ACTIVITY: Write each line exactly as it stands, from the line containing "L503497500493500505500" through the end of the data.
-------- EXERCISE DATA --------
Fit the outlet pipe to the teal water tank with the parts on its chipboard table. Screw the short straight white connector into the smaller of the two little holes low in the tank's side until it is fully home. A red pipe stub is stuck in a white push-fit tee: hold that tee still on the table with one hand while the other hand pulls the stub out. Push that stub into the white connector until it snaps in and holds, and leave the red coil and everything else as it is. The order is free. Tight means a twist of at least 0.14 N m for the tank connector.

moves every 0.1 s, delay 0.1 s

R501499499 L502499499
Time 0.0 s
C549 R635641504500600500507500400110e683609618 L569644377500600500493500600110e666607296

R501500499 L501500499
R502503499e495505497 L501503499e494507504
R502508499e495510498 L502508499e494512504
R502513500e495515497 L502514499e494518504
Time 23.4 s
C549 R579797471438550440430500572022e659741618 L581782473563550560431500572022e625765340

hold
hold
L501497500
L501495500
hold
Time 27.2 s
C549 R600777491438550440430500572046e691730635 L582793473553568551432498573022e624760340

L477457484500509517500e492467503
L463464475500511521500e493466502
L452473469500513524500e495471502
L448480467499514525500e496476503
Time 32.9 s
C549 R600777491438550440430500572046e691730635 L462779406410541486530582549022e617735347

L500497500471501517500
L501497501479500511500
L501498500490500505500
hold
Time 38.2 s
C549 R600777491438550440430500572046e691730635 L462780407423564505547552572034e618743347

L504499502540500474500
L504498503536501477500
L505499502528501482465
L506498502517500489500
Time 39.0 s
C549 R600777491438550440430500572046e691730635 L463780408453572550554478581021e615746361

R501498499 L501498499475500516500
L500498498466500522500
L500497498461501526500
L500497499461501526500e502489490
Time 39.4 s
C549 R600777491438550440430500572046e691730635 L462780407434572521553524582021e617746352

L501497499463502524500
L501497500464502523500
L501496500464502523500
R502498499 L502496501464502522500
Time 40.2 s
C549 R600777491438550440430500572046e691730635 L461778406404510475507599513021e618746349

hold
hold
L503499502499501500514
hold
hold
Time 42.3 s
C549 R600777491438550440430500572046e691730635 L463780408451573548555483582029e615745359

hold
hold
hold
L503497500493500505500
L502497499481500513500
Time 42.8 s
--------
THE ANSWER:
L503497500493500505500
L502497499481500513500
Time 42.8 s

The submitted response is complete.